Nearly a year ago, I self-imposed the autoimmune protocol (AIP) diet in my life. I was desperate. Fighting severe anxiety, suicidal thoughts and repetitive panic attacks, I was also facing numerous autoimmune-type symptoms like heavy thirst, food sensitivities, cramping, insomnia, chronic pain, joint flare ups, face rashes and mouth ulcers.

I’ve been on a modified AIP diet since Sept. 7, 2018. The AIP diet is an eating plan encouraged for those with autoimmune symptoms. It is not meant to be a long-term diet, but rather an elimination diet to help the person determine which foods are problematic for their specific body. One of the most renowned proponents of the AIP diet is Sarah Ballantyne, who writes at

“The Autoimmune Protocol, abbreviated AIP, is a complementary approach to chronic disease management focused on providing the body with the nutritional resources required for immune regulation, gut health, hormone regulation and tissue healing while removing inflammatory stimuli from both diet and lifestyle,” she wrote.

But I can’t even eat the full AIP diet. Fruits and squash have both given me repetitive relapses in symptoms, leading me to eat a low-lectin AIP diet. As a restaurant owner, four times over, this radical shift in my eating habits has been challenging, and somewhat heart-breaking. I’m around “normal” food all the time. Food (cooking, tasting, travel) is a huge part of my relationship with my husband. It’s always been a social outlet.  I’ve had to modify my job responsibilities, and learn how to use mindfulness and discipline to guide my behavior. At first look, the diet has taken a lot of “fun” out of my life.

Photo courtesy of Jamie Brown

However, as restrictive as the diet regimen has been, it has worked: I’ve gotten my brain back, and my body has (mostly) stopped attacking itself. I know I still have healing to do, and I’m constantly learning about new theories in this growing health field. Still, even in the imperfection, bite by bite, I’ve restored happiness and peace to my mind. That has brought me greater joy than eating ever could. The notion that food can be medicine to flip anxiety on its head is incredible.
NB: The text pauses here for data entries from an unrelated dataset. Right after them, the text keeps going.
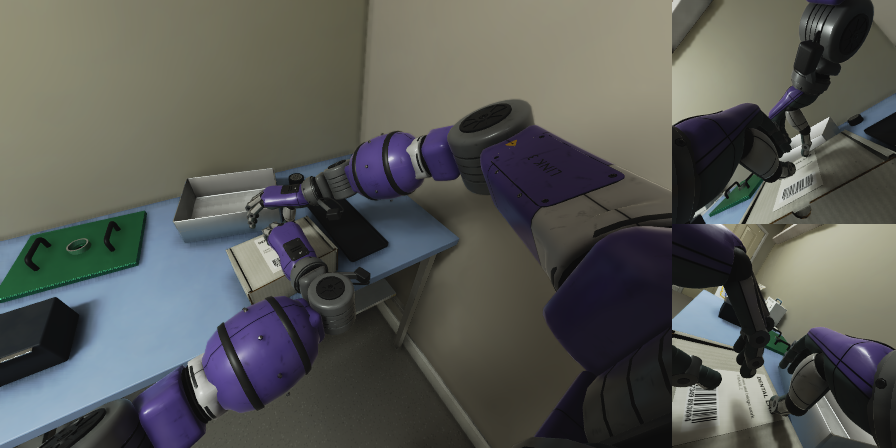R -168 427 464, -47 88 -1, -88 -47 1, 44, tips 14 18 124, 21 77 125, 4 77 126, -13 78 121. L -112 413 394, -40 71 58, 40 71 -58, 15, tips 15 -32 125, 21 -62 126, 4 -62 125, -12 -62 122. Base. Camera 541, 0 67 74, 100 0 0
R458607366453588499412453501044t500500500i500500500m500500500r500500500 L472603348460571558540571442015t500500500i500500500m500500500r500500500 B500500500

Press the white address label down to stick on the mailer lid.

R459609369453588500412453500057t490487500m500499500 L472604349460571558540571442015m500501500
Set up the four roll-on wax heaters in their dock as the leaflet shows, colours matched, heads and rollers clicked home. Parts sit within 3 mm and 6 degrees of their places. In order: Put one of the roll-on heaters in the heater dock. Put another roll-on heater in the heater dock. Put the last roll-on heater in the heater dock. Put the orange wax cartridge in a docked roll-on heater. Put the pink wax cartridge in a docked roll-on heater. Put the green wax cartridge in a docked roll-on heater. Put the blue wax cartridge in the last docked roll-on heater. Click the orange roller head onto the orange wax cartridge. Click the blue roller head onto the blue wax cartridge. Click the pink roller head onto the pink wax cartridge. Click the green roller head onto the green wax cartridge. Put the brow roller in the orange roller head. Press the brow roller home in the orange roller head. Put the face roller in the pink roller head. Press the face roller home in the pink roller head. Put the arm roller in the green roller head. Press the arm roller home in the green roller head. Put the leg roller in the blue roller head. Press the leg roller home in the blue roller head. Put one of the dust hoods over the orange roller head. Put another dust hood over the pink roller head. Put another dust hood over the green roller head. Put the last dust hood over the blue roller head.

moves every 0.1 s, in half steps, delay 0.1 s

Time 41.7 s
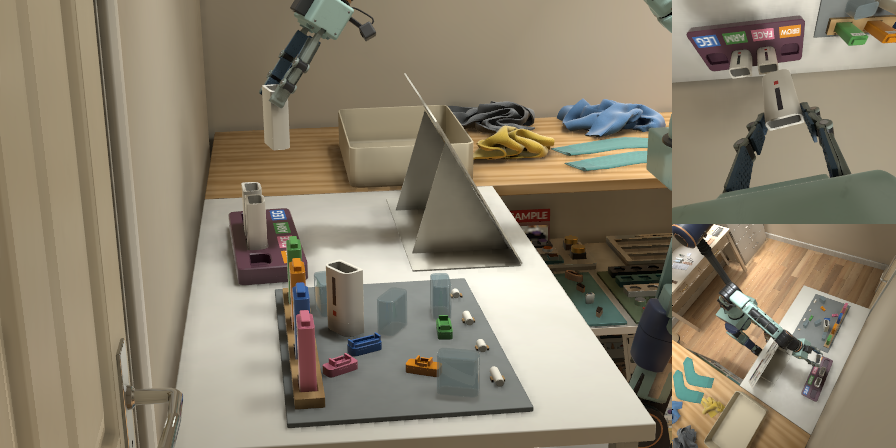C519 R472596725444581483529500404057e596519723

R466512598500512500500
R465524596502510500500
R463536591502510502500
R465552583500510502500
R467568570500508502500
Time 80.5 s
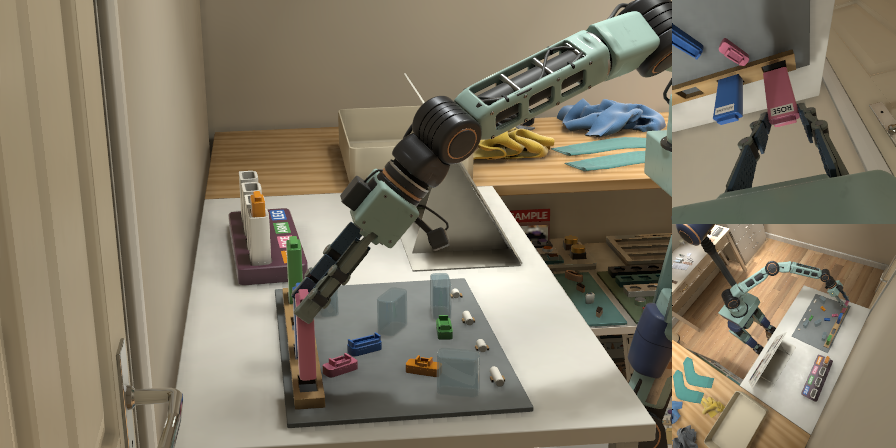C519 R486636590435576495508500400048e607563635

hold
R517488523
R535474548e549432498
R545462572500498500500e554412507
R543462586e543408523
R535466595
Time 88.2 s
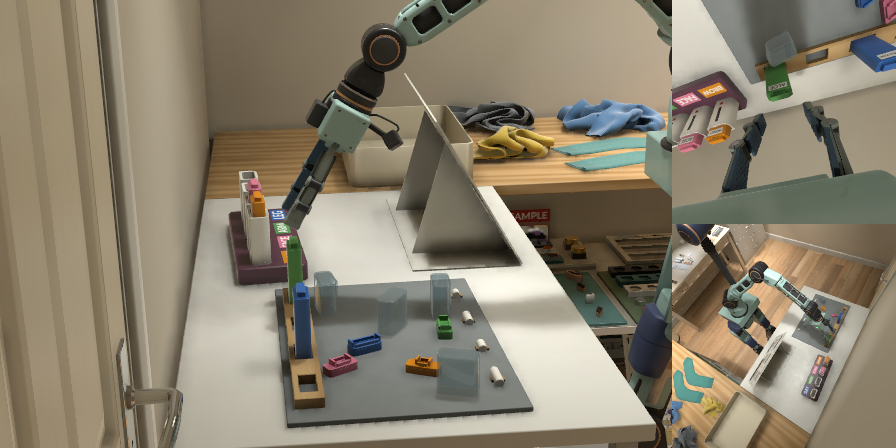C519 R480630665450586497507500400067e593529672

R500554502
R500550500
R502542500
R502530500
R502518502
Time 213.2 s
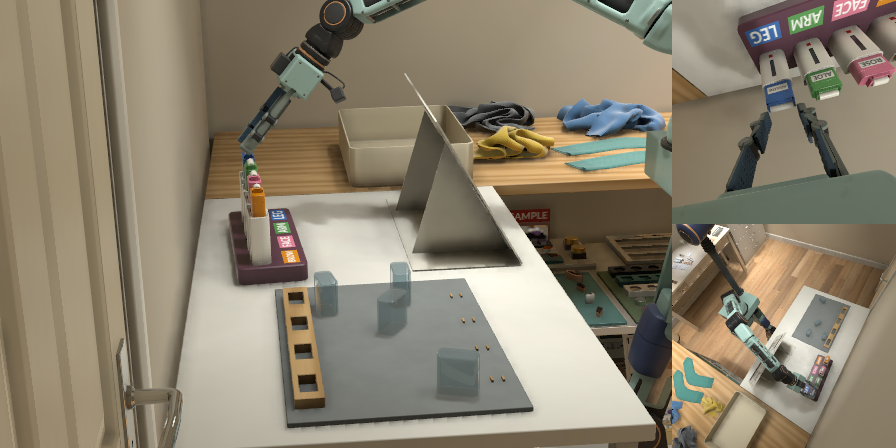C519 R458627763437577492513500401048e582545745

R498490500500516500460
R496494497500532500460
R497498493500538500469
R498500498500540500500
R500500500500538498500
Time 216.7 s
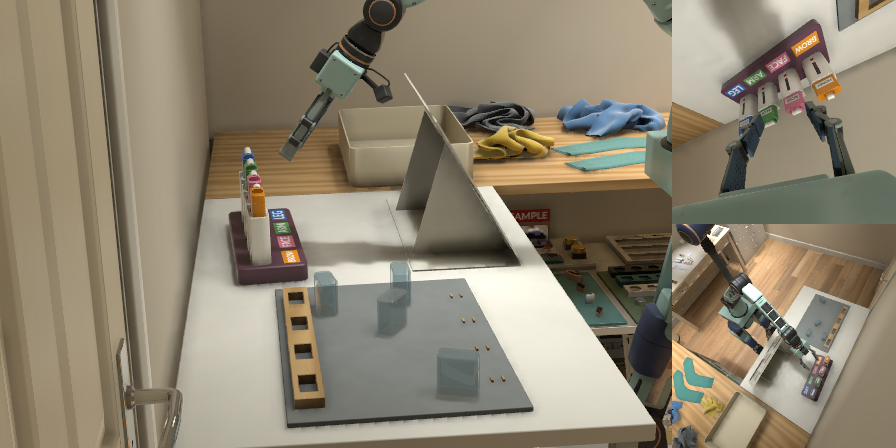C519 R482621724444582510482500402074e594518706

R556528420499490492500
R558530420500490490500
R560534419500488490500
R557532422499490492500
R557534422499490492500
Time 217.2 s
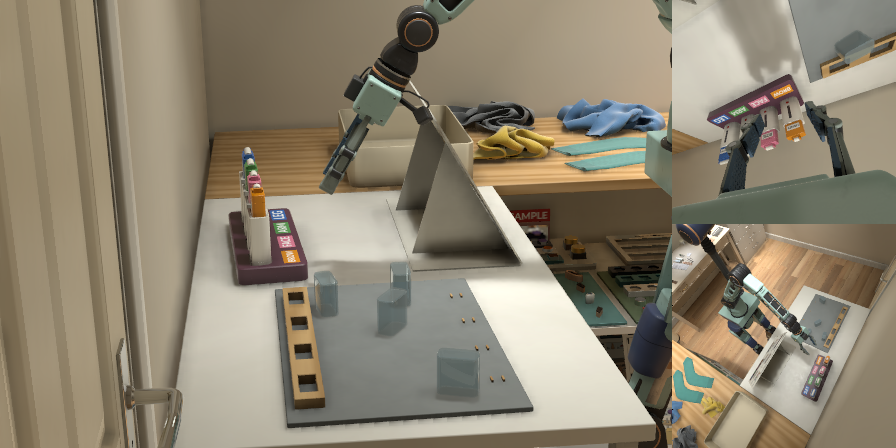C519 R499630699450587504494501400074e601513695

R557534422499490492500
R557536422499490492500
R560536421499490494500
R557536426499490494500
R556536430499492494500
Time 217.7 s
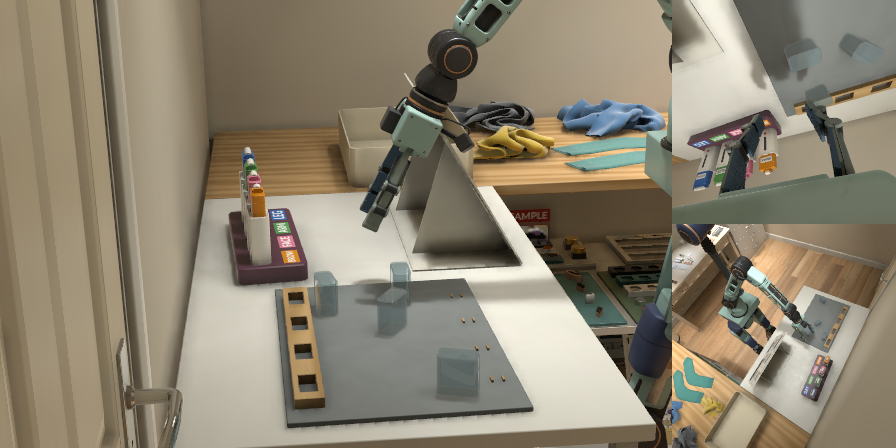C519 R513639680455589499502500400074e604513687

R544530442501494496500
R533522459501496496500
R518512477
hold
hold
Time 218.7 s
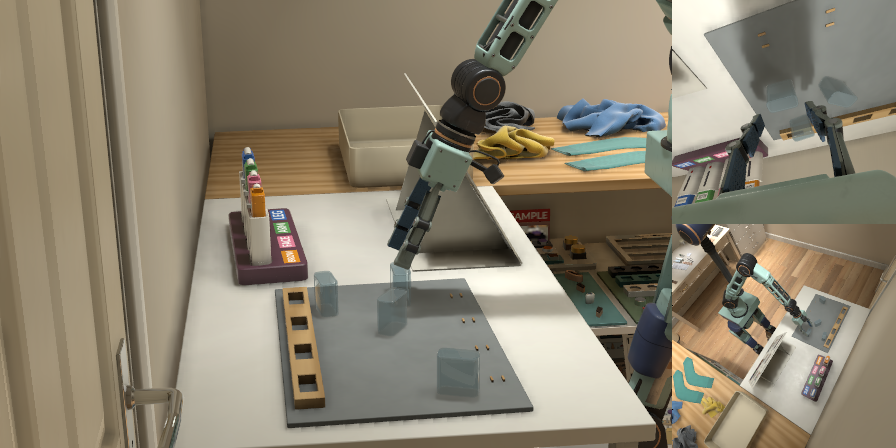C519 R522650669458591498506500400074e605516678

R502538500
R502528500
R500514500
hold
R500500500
I am free to be happy and strong again.

My battle with milder autoimmune symptoms continues. I’ve heard it could take someone like me two years to heal. I’m high risk. My identical twin is a Type 1 diabetic (diagnosed at 31), and my other first-hand family members have autoimmune diseases including psoriasis and celiac.

Along with the AIP diet, I regularly do intermittent fasting, where you eat during an 8-hour period and refrain from food consumption the rest of the day. Articles on Healthline and in the Wall Street Journal describe how it’s supposed to help suppress autoimmune symptoms, encourage proper cell functioning and foster “good” bacterial growth. It’s all been a part of my healing.

Please note, I am not a nutritionist, doctor or dietician. It is important to follow the advice of your doctor or seek out a functional medicine practitioner who can guide you as to what is appropriate for you.

But a study recently came out about the power of fasting-mimicking diets. Researchers were actually able to reverse Type 1 diabetes in mice by using an FMD over several months. The thought is that fasting, or caloric reduction, can help restart insulin production. So, in solidarity with my sister to try to beat Type 1 — and in the hopes for greater healing for myself— I’ve joined her on an FMD plan.

Courtesy of Jamie Brown

Here’s the scoop: You follow the AIP diet for your regular eating regimen, then for five days of the month, you enact an FMD eating plan. We are using the caloric suggestion of Prolon, a company that sells a 5-day FMD meal plan. We are making our own food because we’re both on AIP, but this is the caloric breakdown.

Day 1: 1,100 calories
Day 2: 700-800 calories
Day 3: 700-800 calories
Day 4: 700-800 calories
Day 5: 700-800 calories

For the rest of the month, we’ll continue to follow a AIP diet low-lectin diet. (A great resource for AIP is

We did our first FMD in July, and here’s what I learned:

(1) There’s a wall.

I hit a wall 2 1/2 days in. I was ready to revolt, ready to quit. I felt angry and irritable (maybe “hangry” is the right word). Once I busted through that, my system calmed. The last two days were much more manageable.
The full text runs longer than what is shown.